1. InterModel Vigorish (IMV): A novel approach for quantifying predictive accuracy with binary outcomes

With Ben Domingue, Jessica Faul, Jeremy Freese, Klint Kanopka, Alexandros Rigos, Ben Stenhaug and Ajay Tripathi. Working paper available here, code library available here.

Abstract: Understanding the ‘fit’ of models meant to predict binary outcomes has been a long-standing problem. We propose a novel metric—the InterModel Vigorish (IMV)—for quantifying the change in accuracy between two predictive systems in the case of a binary outcome. The IMV is based on an analogy to well-characterized physical systems with tractable probabilities, weighted coins. The IMV is always a statement about the change in fit relative to some baseline (which can simply be the prevalence) whereas other metrics (e.g., AUC) are stand-alone measures that need to be further manipulated to yield indices related to differences in fit across models. Moreover, the IMV’s value is consistently interpretable independently of the baseline prediction or prevalence. We illustrate the properties of this metric in simulations and its value in empirical applications related to health, political affiliation, and item responses. We also reconsider results from the recent Fragile Families Challenge using the IMV metric.

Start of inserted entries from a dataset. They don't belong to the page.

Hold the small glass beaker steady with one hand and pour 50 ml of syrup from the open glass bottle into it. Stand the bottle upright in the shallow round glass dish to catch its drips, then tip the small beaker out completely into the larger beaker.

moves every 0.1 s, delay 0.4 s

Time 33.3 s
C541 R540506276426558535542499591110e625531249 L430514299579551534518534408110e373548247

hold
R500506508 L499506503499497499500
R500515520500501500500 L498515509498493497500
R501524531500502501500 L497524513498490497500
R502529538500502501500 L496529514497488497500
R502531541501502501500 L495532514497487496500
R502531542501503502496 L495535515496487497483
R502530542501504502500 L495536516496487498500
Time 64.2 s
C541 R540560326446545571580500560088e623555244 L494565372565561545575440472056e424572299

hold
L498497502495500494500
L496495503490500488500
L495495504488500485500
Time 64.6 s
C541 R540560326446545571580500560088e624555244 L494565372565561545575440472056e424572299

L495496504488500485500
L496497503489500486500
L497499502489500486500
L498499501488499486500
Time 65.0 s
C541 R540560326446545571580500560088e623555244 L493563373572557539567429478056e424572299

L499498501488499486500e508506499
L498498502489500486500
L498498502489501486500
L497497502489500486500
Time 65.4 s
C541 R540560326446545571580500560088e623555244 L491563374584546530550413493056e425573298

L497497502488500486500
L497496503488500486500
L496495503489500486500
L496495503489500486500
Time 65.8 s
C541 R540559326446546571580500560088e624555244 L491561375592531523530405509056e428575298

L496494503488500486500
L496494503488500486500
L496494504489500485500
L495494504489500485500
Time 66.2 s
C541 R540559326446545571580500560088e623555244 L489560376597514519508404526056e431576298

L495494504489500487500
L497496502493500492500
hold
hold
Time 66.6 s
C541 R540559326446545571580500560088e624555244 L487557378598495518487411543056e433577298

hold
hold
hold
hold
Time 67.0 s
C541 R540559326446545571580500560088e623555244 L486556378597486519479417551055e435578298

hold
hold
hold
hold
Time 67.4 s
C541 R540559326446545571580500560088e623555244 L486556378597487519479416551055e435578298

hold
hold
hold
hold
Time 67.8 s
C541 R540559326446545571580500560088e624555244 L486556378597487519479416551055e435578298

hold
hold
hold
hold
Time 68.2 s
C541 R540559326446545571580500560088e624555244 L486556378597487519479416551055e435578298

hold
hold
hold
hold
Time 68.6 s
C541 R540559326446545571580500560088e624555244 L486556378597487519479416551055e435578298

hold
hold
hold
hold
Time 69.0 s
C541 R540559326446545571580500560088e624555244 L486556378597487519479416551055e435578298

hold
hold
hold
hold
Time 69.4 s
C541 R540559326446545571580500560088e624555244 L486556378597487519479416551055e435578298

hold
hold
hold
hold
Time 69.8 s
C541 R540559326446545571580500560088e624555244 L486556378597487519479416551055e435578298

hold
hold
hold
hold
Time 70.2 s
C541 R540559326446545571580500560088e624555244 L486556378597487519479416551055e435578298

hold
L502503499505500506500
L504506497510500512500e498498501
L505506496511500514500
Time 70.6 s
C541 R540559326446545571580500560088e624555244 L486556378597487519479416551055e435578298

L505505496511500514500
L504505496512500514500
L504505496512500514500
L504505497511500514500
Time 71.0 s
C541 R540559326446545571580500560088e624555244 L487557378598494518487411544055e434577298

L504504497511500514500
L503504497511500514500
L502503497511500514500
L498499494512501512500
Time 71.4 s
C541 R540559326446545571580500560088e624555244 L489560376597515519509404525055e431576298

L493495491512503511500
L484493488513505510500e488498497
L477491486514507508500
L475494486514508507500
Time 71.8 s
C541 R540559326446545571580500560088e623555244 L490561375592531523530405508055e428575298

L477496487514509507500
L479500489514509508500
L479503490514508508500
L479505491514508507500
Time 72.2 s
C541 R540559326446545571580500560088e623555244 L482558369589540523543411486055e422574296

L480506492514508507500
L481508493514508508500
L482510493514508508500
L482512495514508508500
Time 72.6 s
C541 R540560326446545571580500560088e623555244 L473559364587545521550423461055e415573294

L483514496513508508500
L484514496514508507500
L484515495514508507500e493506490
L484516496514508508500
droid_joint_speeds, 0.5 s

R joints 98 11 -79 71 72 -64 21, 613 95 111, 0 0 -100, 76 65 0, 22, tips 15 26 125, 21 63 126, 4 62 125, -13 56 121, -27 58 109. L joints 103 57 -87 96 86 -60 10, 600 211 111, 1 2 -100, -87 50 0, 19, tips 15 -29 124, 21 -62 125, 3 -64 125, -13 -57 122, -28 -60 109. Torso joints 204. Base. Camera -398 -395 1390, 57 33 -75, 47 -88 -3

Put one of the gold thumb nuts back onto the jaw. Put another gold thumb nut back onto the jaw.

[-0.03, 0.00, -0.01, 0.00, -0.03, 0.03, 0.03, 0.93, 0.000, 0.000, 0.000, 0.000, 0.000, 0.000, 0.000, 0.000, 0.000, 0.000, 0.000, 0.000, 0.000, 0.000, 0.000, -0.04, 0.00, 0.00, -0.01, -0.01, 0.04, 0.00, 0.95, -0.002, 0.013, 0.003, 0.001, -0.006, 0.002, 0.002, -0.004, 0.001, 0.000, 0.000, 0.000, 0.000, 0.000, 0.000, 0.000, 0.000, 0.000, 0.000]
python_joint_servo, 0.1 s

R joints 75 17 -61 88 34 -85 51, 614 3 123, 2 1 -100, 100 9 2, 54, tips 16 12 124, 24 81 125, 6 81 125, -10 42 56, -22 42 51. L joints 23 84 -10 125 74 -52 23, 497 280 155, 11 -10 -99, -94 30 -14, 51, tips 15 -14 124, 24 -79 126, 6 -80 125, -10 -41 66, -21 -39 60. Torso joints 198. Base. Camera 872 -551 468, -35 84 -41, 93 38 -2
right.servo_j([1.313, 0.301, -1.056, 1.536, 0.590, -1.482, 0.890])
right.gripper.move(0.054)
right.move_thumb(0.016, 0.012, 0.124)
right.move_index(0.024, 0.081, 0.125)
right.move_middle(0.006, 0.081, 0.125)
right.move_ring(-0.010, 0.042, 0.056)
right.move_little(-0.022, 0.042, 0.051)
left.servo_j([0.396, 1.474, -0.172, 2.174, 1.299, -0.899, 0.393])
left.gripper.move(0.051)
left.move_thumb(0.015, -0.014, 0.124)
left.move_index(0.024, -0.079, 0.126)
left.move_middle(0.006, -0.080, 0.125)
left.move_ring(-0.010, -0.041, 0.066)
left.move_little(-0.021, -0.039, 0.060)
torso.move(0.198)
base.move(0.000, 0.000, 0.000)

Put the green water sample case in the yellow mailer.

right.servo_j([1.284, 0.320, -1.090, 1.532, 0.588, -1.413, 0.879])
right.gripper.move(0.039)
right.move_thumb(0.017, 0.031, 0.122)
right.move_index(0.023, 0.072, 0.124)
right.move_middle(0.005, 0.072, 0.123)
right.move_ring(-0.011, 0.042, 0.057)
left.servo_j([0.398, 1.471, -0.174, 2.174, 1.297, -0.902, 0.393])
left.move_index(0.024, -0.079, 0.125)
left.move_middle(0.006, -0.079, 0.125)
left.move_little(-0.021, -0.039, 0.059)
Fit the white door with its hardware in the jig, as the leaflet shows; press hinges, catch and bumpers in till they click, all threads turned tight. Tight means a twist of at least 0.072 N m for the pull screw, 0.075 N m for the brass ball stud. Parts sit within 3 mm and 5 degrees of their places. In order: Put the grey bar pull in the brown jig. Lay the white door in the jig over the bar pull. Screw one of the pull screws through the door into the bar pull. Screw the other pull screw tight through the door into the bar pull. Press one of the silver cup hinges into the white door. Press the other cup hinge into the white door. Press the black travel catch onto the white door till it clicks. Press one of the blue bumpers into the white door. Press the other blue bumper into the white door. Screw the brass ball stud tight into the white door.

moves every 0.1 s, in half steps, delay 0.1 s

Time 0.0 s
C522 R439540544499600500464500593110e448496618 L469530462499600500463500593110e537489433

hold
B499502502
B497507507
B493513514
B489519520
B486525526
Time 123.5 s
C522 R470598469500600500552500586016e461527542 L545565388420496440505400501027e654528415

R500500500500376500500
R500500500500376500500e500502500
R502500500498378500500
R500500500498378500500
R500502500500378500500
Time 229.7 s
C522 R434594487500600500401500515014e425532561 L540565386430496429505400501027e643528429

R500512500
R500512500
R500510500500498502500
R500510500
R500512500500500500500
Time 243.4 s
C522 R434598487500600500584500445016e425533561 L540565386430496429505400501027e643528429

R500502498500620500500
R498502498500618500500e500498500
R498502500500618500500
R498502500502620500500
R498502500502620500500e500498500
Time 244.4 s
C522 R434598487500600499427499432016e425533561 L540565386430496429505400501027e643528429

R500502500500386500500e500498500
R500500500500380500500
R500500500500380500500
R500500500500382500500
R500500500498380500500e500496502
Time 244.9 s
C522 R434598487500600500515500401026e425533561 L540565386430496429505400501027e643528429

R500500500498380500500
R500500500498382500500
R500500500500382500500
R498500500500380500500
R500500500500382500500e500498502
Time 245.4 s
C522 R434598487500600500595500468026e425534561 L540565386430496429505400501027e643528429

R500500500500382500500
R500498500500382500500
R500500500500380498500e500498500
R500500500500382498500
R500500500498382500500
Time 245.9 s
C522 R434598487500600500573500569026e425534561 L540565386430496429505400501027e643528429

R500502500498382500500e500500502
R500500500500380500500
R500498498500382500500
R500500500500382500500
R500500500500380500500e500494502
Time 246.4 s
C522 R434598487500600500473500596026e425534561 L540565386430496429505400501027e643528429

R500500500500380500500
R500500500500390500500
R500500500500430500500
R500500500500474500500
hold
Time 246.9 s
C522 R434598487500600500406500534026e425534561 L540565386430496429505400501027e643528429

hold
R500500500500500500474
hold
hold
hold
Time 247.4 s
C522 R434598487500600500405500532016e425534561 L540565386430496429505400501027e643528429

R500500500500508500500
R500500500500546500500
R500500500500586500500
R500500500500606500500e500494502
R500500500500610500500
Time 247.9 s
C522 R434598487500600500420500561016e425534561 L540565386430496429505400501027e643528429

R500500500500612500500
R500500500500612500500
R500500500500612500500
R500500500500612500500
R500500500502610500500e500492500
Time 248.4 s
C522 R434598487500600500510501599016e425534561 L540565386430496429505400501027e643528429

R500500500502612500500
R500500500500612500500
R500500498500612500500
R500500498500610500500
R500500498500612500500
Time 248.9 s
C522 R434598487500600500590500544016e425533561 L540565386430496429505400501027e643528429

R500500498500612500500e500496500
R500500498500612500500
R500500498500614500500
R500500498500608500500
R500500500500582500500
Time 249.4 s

2. The Role of the Third Sector in Public Health Service Procurement

With John Mohan. Code library available here

Abstract: The role of external suppliers across statutory health insurance procurement processes varies widely and is a source of political contention throughout the modern world. We comprehensively examine the role of non-profit organisations in public health procurement within publicly funded healthcare which runs parallel to private provision in a ‘two-tier’ system. We build a unique ‘Big Data’ based pipeline which scrapes tens of thousands of heterogeneous accounting datasets from across a commissioning hierarchy. These datasets provide granular information on every element of procurement at the micro-level (where the value of a transaction is greater than twenty-five thousand pounds), mandated by transparency requirements introduced by David Cameron in 2010. We develop tools to scrape, parse, and reconcile suppliers with institutional registers. The processed dataset contains over four hundred and forty-five billion pounds worth of commissioning across over 1.9 million rows of clean data. Approximately 1% at each level of procurement comes from institutions listed on the Charity Commission for England and Wales: a number relatively consistent across time, despite contractual patterns. We show a slight regional variation and analyse the ‘North-South’ divide. Linking to the International Classification of Non-profit Organizations, we show involvement of multiple different types of charity, with more payments going to the ‘Social Services’ aggregate, but the highest cumulative values going to the ‘Health’ aggregate. We analyse the distribution across various sizes and ages, from grassroots to ‘Super Major’ non-profits, and analyse variation over time. We conclude with a re-evaluation of the effects of the controversial Health and Social Care Act of 2012 and the integration of the free market and volunteerism, otherwise known as the ‘Big Society’.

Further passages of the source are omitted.